Chancellor Rachel Reeves said on Wednesday that “economic growth is the number one mission of this government” as she unveiled a series of proposals to boost the UK’s economy.
But how quickly could the government get growth from the plans she announced?
Critics have argued some of the projects – such as expanding Heathrow – would not help in the near term.
BBC Verify has examined some of the key numbers and claims.
How slow is the UK’s growth?
The most recent official data shows there was virtually no growth in GDP – the overall size of the UK economy – between the July 2024 election and November 2024.
And the latest medium term official growth forecast from the Office for Budget Responsiblity, the government’s official forecaster, is for 1.6% GDP growth in 2029, which would be well below the pre-2008 financial crisis average growth of 2.8% a year.
However, the International Monetary Fund has forecast that the UK’s growth rate for 2025 and 2026 will be higher than in France and Germany.
Lower rates of GDP growth would translate into slower growth in our wages and incomes and general living standards.
Heathrow expansion
The chancellor said that allowing Heathrow to build a third runway would “create 100,000 jobs”, boost investment and exports and “unlock futher growth”.
She cited a new report by the consultancy Frontier Economics which found it could increase the UK’s potential GDP by 2050 by 0.43%, around £17bn.
That is broadly in line with the findings of an independent commission by Sir Howard Davies in 2015, which concluded a third runway at Heathrow would support UK trade and enhance productivity and push up GDP by 0.65-0.75% by 2050 relative to otherwise.
However, most analysts believe it would likely take many years before shovels went into the ground to start building a new runway, even with new reforms to speed up the planning process.
And the government will have a difficult balancing act to both expand Heathrow and meet its climate goals.
BBC Verify asked the Treasury for its source for the 100,000 jobs figure and it pointed to a 2017 report by the Department for Transport estimating that a new runway at Heathrow could add between 57,000 and 114,000 additional local jobs. Though that report added that “these jobs are not additional at the national level, as some jobs may have been displaced from other airports or other sectors.”
Oxford-Cambridge Growth Corridor
The chancellor in her speech claimed an Oxford and Cambridge Growth Corridor “could add up to £78bn to the UK economy by 2035”.
This corridor is a resurrection of the previous government’s plans to join Oxford and Cambridge with new transport links and allow those two university and research hubs to expand.
In support of the chancellor’s figure, the Treasury has cited research by an industry group called the Oxford-Cambridge Supercluster.
This research shows that this £78bn is a “cumulative figure” over 10 years, not the boost in a given year.
The analysis suggests the project could add £25bn in Gross Value Added (GVA) a year to the UK economy by 2035.
That would constitute roughly a permanent 1% boost to UK GDP by that date.
Estimates of the impacts of an infrastructure project on growth are inherently uncertain and very sensitive to the assumptions of researchers about what would have happened to growth if it had never been built.
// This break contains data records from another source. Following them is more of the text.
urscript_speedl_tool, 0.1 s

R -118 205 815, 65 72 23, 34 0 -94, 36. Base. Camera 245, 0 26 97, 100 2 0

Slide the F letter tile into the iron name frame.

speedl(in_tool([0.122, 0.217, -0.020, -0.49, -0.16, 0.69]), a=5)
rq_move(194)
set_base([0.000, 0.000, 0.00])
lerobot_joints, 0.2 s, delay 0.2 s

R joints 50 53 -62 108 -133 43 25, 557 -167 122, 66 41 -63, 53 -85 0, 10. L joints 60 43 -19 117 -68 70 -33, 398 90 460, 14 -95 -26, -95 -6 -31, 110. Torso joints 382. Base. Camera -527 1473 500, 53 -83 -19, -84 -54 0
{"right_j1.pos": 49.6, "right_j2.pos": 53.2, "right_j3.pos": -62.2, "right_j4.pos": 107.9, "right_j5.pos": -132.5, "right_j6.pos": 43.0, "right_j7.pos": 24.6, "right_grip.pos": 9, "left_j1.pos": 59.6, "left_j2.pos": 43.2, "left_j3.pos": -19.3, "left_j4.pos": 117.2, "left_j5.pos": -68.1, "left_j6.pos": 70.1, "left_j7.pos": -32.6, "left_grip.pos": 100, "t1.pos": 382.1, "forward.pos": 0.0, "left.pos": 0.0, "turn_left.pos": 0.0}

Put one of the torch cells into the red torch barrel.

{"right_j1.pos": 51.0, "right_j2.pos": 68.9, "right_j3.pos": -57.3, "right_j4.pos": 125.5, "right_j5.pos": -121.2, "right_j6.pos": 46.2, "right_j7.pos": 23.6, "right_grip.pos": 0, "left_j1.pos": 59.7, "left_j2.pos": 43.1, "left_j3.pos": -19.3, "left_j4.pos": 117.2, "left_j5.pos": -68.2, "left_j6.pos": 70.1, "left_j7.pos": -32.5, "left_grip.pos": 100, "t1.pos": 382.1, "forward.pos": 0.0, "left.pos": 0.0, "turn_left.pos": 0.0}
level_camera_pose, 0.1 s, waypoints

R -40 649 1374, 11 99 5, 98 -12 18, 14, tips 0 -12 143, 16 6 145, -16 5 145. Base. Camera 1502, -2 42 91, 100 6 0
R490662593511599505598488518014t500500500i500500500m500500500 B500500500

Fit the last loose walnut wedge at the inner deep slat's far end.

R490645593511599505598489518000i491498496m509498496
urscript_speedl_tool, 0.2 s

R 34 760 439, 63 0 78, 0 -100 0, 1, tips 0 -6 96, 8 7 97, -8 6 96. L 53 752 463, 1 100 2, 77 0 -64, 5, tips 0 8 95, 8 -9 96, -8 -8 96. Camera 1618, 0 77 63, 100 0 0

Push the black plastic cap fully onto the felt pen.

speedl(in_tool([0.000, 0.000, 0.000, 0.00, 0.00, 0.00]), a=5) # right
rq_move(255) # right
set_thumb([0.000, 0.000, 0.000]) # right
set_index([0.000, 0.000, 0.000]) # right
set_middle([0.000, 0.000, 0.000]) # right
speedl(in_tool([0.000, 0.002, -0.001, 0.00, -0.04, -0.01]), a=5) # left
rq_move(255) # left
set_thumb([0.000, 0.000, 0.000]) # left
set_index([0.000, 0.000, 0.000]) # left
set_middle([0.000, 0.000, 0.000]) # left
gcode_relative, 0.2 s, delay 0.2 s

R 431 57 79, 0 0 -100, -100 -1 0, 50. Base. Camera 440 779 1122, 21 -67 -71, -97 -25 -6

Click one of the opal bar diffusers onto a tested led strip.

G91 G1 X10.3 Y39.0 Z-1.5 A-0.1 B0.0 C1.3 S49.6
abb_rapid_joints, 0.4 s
Yet most economists do believe infrastructure projects, especially those that allow already productive places to expand, will ultimately help the UK economy grow more rapidly than otherwise.
Ben Caswell, a senior economist at The National Institute of Economic and Social Research (Niesr), said: “Big infrastructure projects typically deliver growth over the long term, approximately 10 to 20 years.”
“There may be a small demand side boost in the short term when shovels are in the ground, but nothing so significant that you would see it in headline GDP growth figures.
“However, after the project is complete, the supply capacity of the economy is permanently enhanced, and, all other things equal, that delivers higher sustained GDP growth than would have otherwise been.”
Pensions reform
Another reform the chancellor says will be pro-growth is enabling UK companies to access the funds from their “defined benefit pension” pots, held on behalf of their workforces to fund their retirement.
Defined benefit pension schemes guarantee an annual pension payment to retired workers, based on their salary while they were in work.
Many of these defined benefit pension pots have moved into surplus in recent years due to the rise in interest rates since the pandemic, meaning their financial assets (their investments) are greater than their financial liabilities (what they have to pay out to pensioners).
The Treasury has said that approximately 75% of schemes are now in surplus and that the total surplus adds up to £160bn.
The chancellor wants to legislate to allow the firms to use these funds to invest, while keeping safeguards to protect and guarantee workers’ pension pay-outs.
Measuring the size of the surplus of defined benefit scheme depends on various complex assumptions about the scheme and its relationship to the employer.
The official Pension Regulator estimates that on one measurement the size in September 2024 was £207bn, but £137bn on a different measurement.
The Treasury’s estimate is roughly midway between the two.
If such sums were deployed that could, in theory, make a positive difference to overall UK business investment, which is regarded by economists as both a short term and a long term driver of GDP growth.
Total business investment in 2023, according to official data, was £258bn.
But the size of any boost from this pension reform would depend on companies being willing to invest their surpluses, which is subject to great uncertainty as many firms have been looking to offload their defined benefit pension schemes to insurance companies in recent years.